Conscious of engaging in a losing battle, Harkness said: ‘It’s covered in regulations.’

‘Do you intend instituting a deep investigation into Charlie Muffin’s loyalty and background?’

‘Yes,’ said Harkness, in further disclosure.

‘Because of the overdraft application?’

‘Yes.’

‘You’d better extend it,’ said the Director.

‘Extend it?’

‘There’s a second charge on my place in Hampshire, to cover a?50,000 facility. I’m pretty close to the ceiling:?48,000, I think.’

It made practical sense for the Secretary of State to fly to Europe with the President, because the Berlin visit that Anderson was making preceded by two days the Geneva Middle East conference.

‘I just adore Air Force One!’ said Martha Bell. She was a diet-trim, exercise-fit woman fifteen years younger than her husband. She’d had her bust siliconized, but discreetly, so that it was not outrageously inflated, and undergone more plastic surgery to have the cellulite removed from her thighs and buttocks.

‘It’s certainly a special way of travelling,’ agreed her husband.

‘What should I wear?’

‘You’d better check with the White House: see what Janet Anderson is going to wear,’ reminded Bell. ‘It’s protocol to do so.’

‘It’ll be something garish, like it always is. Red or orange, to brighten herself up. Why did he marry such a dowdy woman!’

‘Her father was worth $50 million and she was his only daughter.’

‘I fancy my blue suit with the muted stripe.’

‘You should still call the White House.’

‘After Geneva we go to Venice?’

‘Yes.’

‘Need we come straight back afterwards?’

‘What would you like to do?’

‘Spend a few days in Paris, to do some shopping. And then London. It’s practically on the way home, after all, isn’t it?’

‘I guess we could manage that,’ agreed Bell. He was going to need the predicted income after he ceased being Secretary of State just to pay her bills.

‘If Janet isn’t wearing red, I will,’ declared the woman.

‘I’m sure you’ll look fine.’

‘Did I tell you about Women’s Wear Daily ?’

‘No.’

‘They called my secretary. They want to do a feature about me being the fashion leader of Washington.’

‘Say no.’

‘I’d like to do it: it’s true, after all.’

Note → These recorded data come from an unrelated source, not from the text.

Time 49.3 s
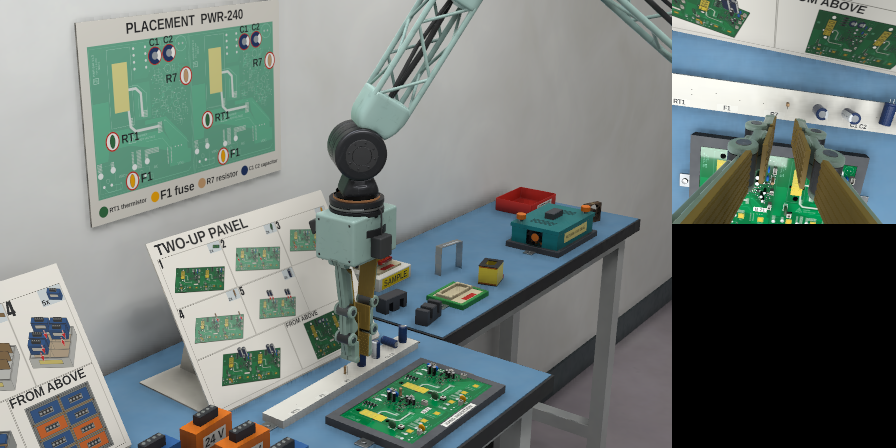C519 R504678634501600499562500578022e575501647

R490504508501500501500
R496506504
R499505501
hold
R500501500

‘It would be a mistake, politically.’

‘What’s politics got to do with the way I dress?’

‘Everything, when it’s an obvious comparison with Janet Anderson.’

‘We’ll be photographed going aboard Air Force One, won’t we?’

‘I guess so.’

‘They’ll make the comparison then.’

‘That’s different: we don’t have any say about that.’

‘Will there be caviar and champagne on the flight?’

‘There usually is.’

‘Do you think you’ll do well enough for us to have a jet of our own when you leave government? Only something small, obviously.’

‘Maybe,’ said Bell.

At that moment Sulafeh Nabulsi was disembarking from a Libyan commercial flight at Geneva airport. With the rest of the support staff she had travelled in the tourist section.

The British intelligence chief based at the embassy in Bern was a career officer named Alexander Cummings who had been on leave for Charlie Muffin’s first visit to the embassy and who had hoped there would be no more. He knew of Charlie’s reputation and did not want to become involved in any way with the man, reluctant even to summon him from Geneva but with no alternative because the instruction came from the Director himself.

Charlie, who sensed the reserve and wasn’t interested in discovering the reason, strolled in off the Thunstrasse after lunch and Cummings could smell the alcohol on his breath.